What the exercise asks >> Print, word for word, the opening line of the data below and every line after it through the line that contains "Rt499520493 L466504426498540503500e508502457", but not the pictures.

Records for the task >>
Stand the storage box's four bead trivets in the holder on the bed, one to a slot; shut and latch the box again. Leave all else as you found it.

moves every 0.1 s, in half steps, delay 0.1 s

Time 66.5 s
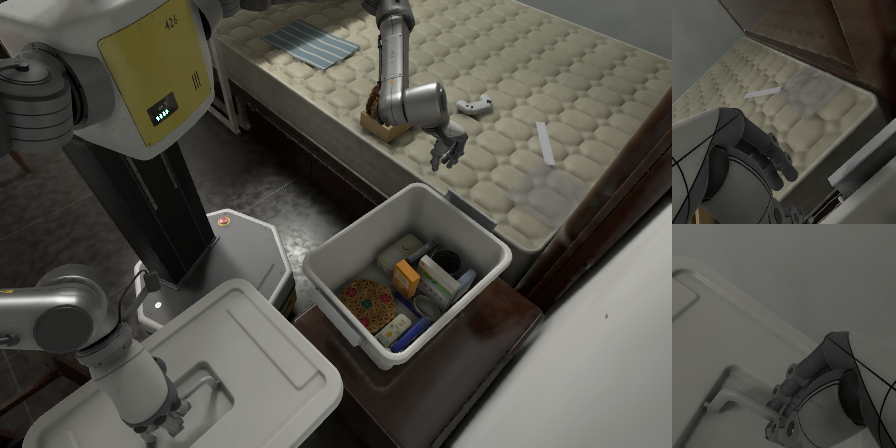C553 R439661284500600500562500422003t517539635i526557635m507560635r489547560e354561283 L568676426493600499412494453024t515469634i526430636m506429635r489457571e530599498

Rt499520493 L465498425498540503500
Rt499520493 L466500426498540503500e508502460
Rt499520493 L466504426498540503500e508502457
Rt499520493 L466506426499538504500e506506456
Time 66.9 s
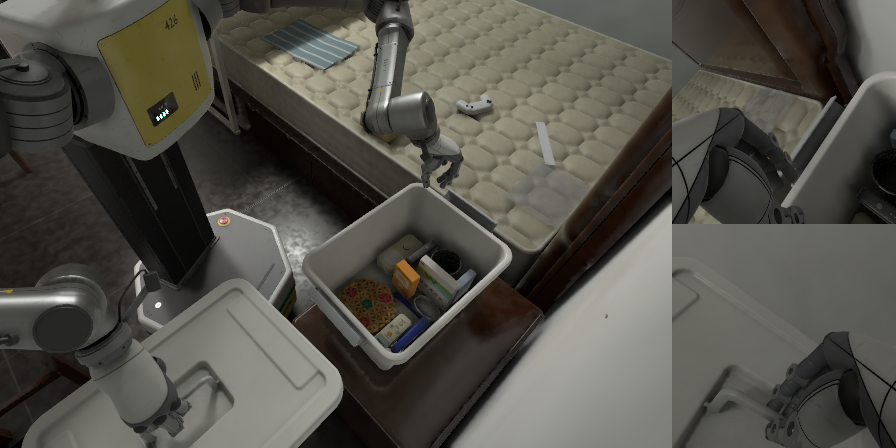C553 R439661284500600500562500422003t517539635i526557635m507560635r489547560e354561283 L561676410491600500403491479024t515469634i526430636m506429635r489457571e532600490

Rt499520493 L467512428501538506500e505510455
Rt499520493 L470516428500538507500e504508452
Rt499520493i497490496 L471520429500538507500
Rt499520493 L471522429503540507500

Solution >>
Stand the storage box's four bead trivets in the holder on the bed, one to a slot; shut and latch the box again. Leave all else as you found it.

moves every 0.1 s, in half steps, delay 0.1 s

Time 66.5 s
C553 R439661284500600500562500422003t517539635i526557635m507560635r489547560e354561283 L568676426493600499412494453024t515469634i526430636m506429635r489457571e530599498

Rt499520493 L465498425498540503500
Rt499520493 L466500426498540503500e508502460
Rt499520493 L466504426498540503500e508502457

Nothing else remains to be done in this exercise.